Truth is more of a stranger than fiction. When in doubt, tell the truth. If you tell the truth, you don't have to remember anything. Most writers regard the truth as their most valuable possession, and therefore are economical in its use.
The two Testaments are interesting, each in its own way. The Old one gives us a picture of these people's Deity as he was before he got religion, the other one gives us a picture of him as he appeared afterward.
There are no standards of taste in wine... Each man's own taste is the standard, and a majority vote cannot decide for him or in any slightest degree affect the supremacy of his own standard.
There is this trouble about special providences namely, there is so often a doubt as to which party was intended to be the beneficiary. In the case of the children, the bears, and the prophet, the bears got more real satisfaction out of the episode than the prophet did, because they got the children.
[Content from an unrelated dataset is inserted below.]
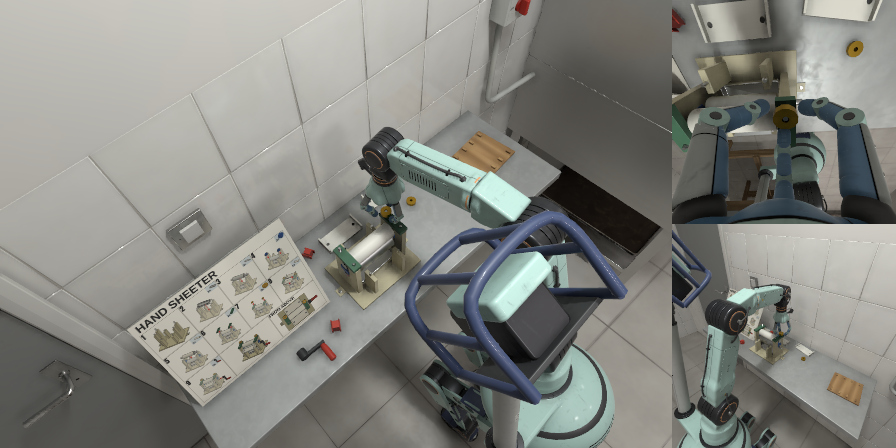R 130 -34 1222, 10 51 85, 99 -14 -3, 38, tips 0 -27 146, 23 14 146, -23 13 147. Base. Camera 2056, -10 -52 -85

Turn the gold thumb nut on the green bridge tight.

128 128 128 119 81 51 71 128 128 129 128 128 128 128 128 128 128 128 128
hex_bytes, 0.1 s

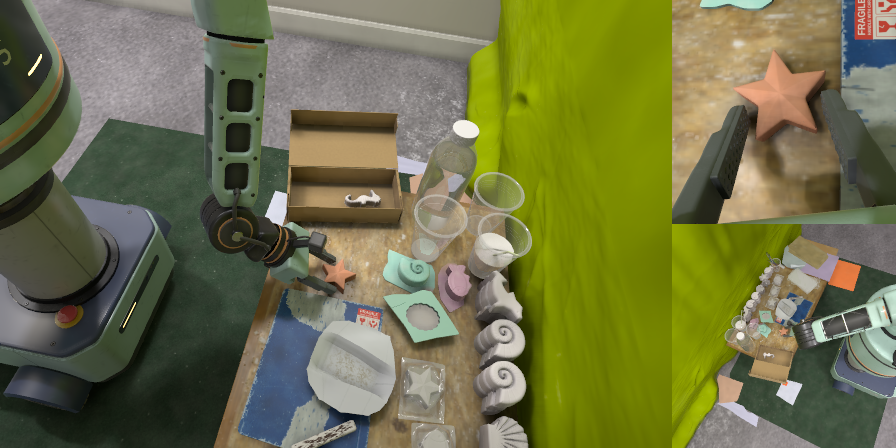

The frankest and freest product of the human mind and heart is a love letter; the writer gets his limitless freedom of statement and expression from his sense that no stranger is going to see what he is writing.
Indecency, vulgarity, obscenity - these are strictly confined to man; he invented them. Among the higher animals there is no trace of them. They hide nothing. They are not ashamed.
Sane and intelligent human beings are like all other human beings, and carefully and cautiously and diligently conceal their private real opinions from the world and give out fictitious ones in their stead for general consumption.